Add a new option to refresh "--submodules" which tells refresh to
include submodules regardless. Additionally, add a "--no-submodules" and
a stg.refreshsubmodules configuration so that users may opt to configure
this behavior.

Since the number of users who use submodules is likely small, make this
the new default behavior.

Signed-off-by: Jacob Keller <jacob.e...@intel.com>
---
stgit/commands/refresh.py | 33 +++++++++++++++++++++++++---
stgit/config.py | 29 +++++++++++++------------
stgit/lib/git.py | 9 ++++++++
t/t5000-refresh-submodules.sh | 50 +++++++++++++++++++++++++++++++++++++++++++
4 files changed, 104 insertions(+), 17 deletions(-)
create mode 100755 t/t5000-refresh-submodules.sh

diff --git a/stgit/commands/refresh.py b/stgit/commands/refresh.py
index f6c0bf371436..631167cf5445 100644
--- a/stgit/commands/refresh.py
+++ b/stgit/commands/refresh.py
@@ -6,6 +6,7 @@ from stgit import argparse, utils
from stgit.argparse import opt
from stgit.commands import common
from stgit.lib import git, transaction, edit
+from stgit.config import config, GitConfigException
from stgit.out import out

__copyright__ = """
@@ -71,7 +72,11 @@ options = [
opt('-e', '--edit', action = 'store_true',
short = 'Invoke an editor for the patch description'),
opt('-a', '--annotate', metavar = 'NOTE',
- short = 'Annotate the patch log entry')
+ short = 'Annotate the patch log entry'),
+ opt('-s', '--submodules', action = 'store_true',
+ short = 'Include submodules when refreshing patch contents'),
+ opt('', '--no-submodules', action = 'store_false', dest = 'submodules',
+ short = 'Exclude submodules when refreshing patch contents')
] + (argparse.message_options(save_template = False) +
argparse.hook_options() +
argparse.sign_options() + argparse.author_options())
@@ -91,7 +96,7 @@ def get_patch(stack, given_patch):
'Cannot refresh top patch, because no patches are applied')
return stack.patchorder.applied[-1]

-def list_files(stack, patch_name, args, index, update):
+def list_files(stack, patch_name, args, index, update, submodules):
"""Figure out which files to update."""
if index:
# --index: Don't update the index.
@@ -102,6 +107,15 @@ def list_files(stack, patch_name, args, index, update):
# --update: Restrict update to the paths that were already
# part of the patch.
paths &= stack.patches.get(patch_name).files()
+ else:
+ # Avoid including submodule files by default.
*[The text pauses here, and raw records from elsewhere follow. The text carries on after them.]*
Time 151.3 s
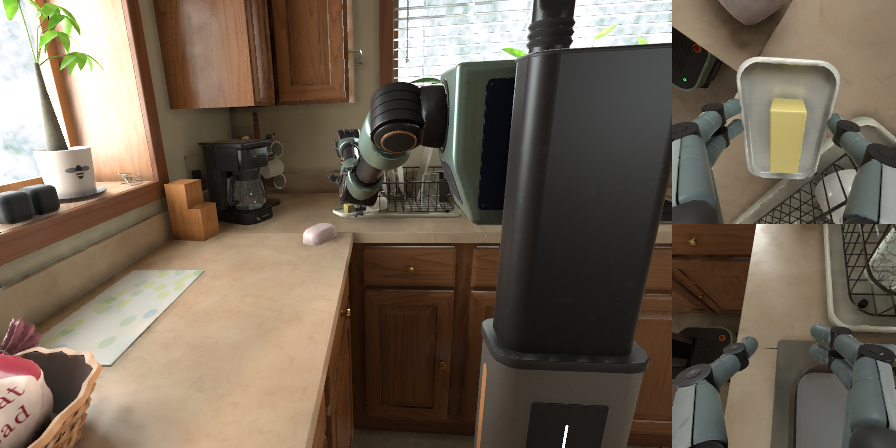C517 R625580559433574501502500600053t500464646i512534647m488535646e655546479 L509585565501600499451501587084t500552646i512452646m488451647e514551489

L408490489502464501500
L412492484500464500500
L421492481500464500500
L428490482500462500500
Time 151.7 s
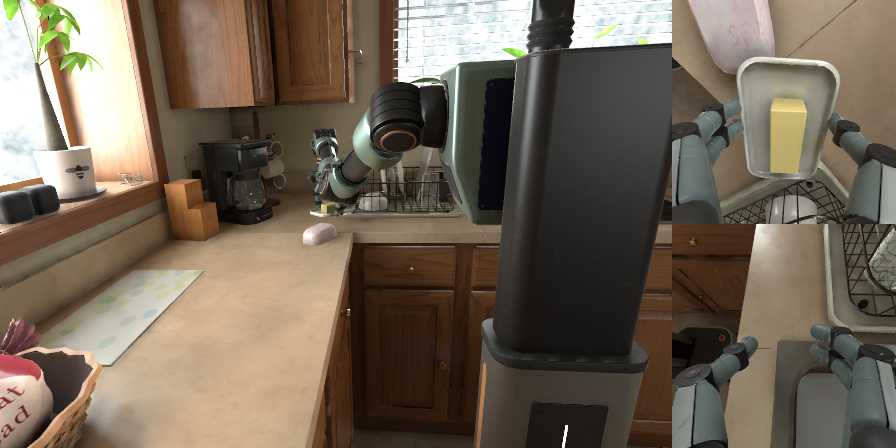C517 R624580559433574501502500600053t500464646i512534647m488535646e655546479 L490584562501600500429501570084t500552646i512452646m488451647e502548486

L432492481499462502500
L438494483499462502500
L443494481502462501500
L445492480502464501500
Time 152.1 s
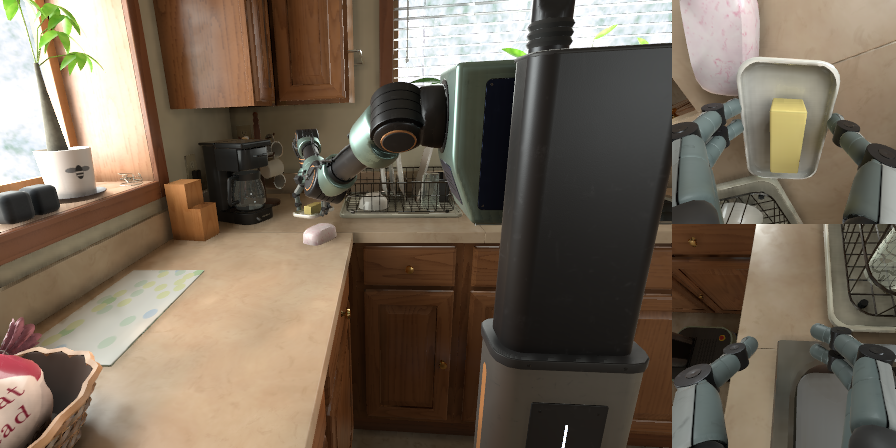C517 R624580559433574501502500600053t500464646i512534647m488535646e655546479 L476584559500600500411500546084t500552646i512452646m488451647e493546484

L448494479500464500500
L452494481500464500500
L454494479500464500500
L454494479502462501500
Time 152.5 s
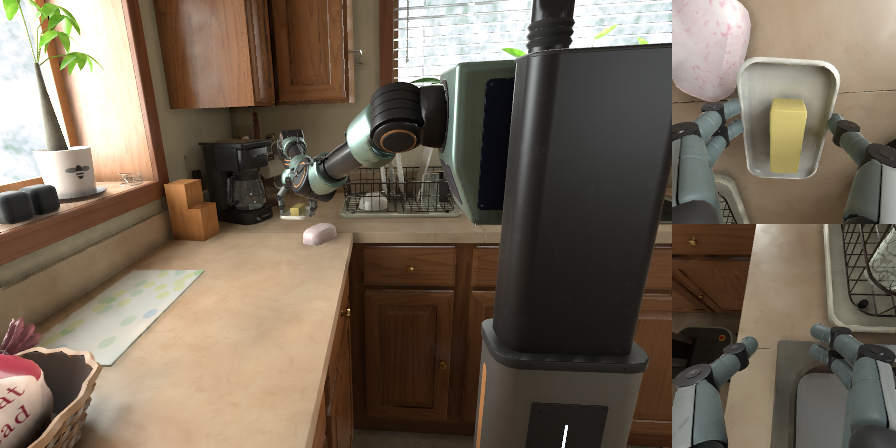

This is to ensure that
+ # users in repositories with submodueles do not accidentally include
+ # submodule changes to patches just because they happen to have not
+ # run "git submodule update" prior to running stg refresh. We won't
+ # exclude them if we're explicitly told to include them, or if we're
+ # given explicit paths.
+ if not args and not submodules:
+ paths -= stack.repository.submodules(stack.head.data.tree)
return paths

def write_tree(stack, paths, temp_index):
@@ -245,9 +259,22 @@ def func(parser, options, args):
raise common.CmdException(
'You cannot --force a full refresh when using --index mode')

+ if options.update and options.submodules:
+ raise common.CmdException(
+ '--submodules is meaningless when only updating modified files')
+
+ if options.index and options.submodules:
+ raise common.CmdException(
+ '--submodules is meaningless when keeping the current index')
+
+ # If submodules was not specified on the command line, infer a default
+ # from configuration.
+ if options.submodules is None:
+ options.submodules = (config.get('stgit.refreshsubmodules') == 'yes')
+
stack = directory.repository.current_stack
patch_name = get_patch(stack, options.patch)
- paths = list_files(stack, patch_name, args, options.index, options.update)
+ paths = list_files(stack, patch_name, args, options.index, options.update, options.submodules)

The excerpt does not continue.